Stochastic Lagrangian Path for Leray’s Solutions of 3D Navier–Stokes Equations

Abstract

In this paper we show the existence of stochastic Lagrangian particle trajectory for Leray's solution of 3D Navier-Stokes equations. More precisely, for any Leray's solution ${\mathbf u}$ of 3D-NSE and each $(s,x)\in\mathbb{R}_+\times\mathbb{R}^3$, we show the existence of weak solutions to the following SDE, which has a density $\rho_{s,x}(t,y)$ belonging to $\mathbb{H}^{1,p}_q$ provided $p,q\in[1,2)$ with $\frac{3}{p}+\frac{2}{q}>4$: $$ \mathrm{d} X_{s,t}={\mathbf u} (s,X_{s,t})\mathrm{d} t+\sqrt{2\nu}\mathrm{d} W_t,\ \ X_{s,s}=x,\ \ t\geq s, $$ where $W$ is a three dimensional standard Brownian motion, $\nu>0$ is the viscosity constant.
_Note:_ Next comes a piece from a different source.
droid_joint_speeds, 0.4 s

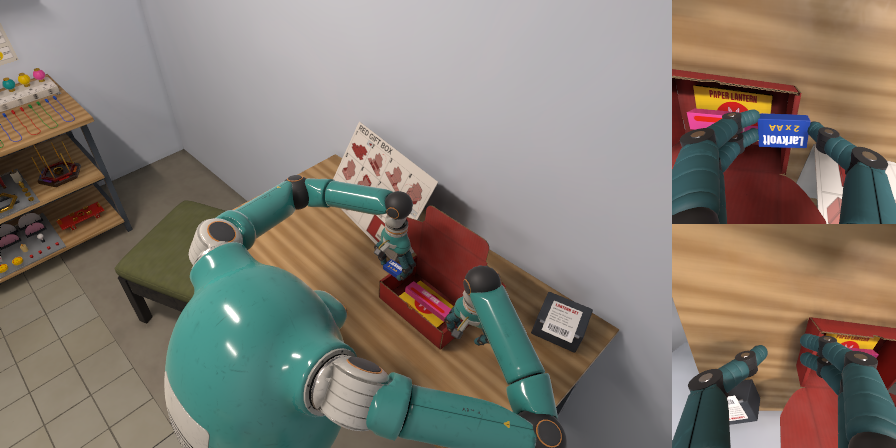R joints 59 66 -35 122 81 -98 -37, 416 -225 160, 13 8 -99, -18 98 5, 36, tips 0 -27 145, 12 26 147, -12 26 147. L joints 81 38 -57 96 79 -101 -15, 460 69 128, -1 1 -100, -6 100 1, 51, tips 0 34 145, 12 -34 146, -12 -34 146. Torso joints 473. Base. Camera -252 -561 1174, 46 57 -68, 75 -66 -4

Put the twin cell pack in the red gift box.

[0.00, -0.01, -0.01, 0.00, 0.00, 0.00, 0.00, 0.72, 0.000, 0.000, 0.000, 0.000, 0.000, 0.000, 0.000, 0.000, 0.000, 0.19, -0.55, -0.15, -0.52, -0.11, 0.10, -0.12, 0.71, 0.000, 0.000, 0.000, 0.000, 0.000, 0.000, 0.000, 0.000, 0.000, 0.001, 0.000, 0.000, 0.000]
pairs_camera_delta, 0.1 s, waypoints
Moreover, we also show that for Lebesgue almost all $(s,x)$, the solution $X^n_{s,\cdot}(x)$ of the above SDE associated with the mollifying velocity field ${\mathbf u}_n$ weakly converges to $X_{s,\cdot}(x)$ so that $X$ is a Markov process in almost sure sense.